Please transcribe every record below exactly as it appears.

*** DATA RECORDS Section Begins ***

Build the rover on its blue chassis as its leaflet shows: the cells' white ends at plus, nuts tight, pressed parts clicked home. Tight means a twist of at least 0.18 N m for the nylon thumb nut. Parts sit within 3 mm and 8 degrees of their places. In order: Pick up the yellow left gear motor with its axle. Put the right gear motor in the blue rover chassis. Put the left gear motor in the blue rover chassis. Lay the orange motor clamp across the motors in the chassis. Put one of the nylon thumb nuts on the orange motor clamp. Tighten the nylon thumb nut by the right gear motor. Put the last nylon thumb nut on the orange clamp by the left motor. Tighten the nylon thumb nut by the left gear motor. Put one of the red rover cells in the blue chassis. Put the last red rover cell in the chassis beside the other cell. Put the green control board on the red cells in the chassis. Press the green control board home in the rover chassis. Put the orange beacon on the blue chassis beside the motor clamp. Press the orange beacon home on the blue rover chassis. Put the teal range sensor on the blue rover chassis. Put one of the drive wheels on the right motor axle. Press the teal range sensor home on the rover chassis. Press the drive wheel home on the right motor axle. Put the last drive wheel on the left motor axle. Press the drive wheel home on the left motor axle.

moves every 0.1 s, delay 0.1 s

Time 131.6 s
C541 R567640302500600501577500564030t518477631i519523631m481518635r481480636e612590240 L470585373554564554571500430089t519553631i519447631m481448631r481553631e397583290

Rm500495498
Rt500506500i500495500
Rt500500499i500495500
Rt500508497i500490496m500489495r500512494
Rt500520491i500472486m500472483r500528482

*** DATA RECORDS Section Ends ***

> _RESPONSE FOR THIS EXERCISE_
Build the rover on its blue chassis as its leaflet shows: the cells' white ends at plus, nuts tight, pressed parts clicked home. Tight means a twist of at least 0.18 N m for the nylon thumb nut. Parts sit within 3 mm and 8 degrees of their places. In order: Pick up the yellow left gear motor with its axle. Put the right gear motor in the blue rover chassis. Put the left gear motor in the blue rover chassis. Lay the orange motor clamp across the motors in the chassis. Put one of the nylon thumb nuts on the orange motor clamp. Tighten the nylon thumb nut by the right gear motor. Put the last nylon thumb nut on the orange clamp by the left motor. Tighten the nylon thumb nut by the left gear motor. Put one of the red rover cells in the blue chassis. Put the last red rover cell in the chassis beside the other cell. Put the green control board on the red cells in the chassis. Press the green control board home in the rover chassis. Put the orange beacon on the blue chassis beside the motor clamp. Press the orange beacon home on the blue rover chassis. Put the teal range sensor on the blue rover chassis. Put one of the drive wheels on the right motor axle. Press the teal range sensor home on the rover chassis. Press the drive wheel home on the right motor axle. Put the last drive wheel on the left motor axle. Press the drive wheel home on the left motor axle.

moves every 0.1 s, delay 0.1 s

Time 131.6 s
C541 R567640302500600501577500564030t518477631i519523631m481518635r481480636e612590240 L470585373554564554571500430089t519553631i519447631m481448631r481553631e397583290

Rm500495498
Rt500506500i500495500
Rt500500499i500495500
Rt500508497i500490496m500489495r500512494
Rt500520491i500472486m500472483r500528482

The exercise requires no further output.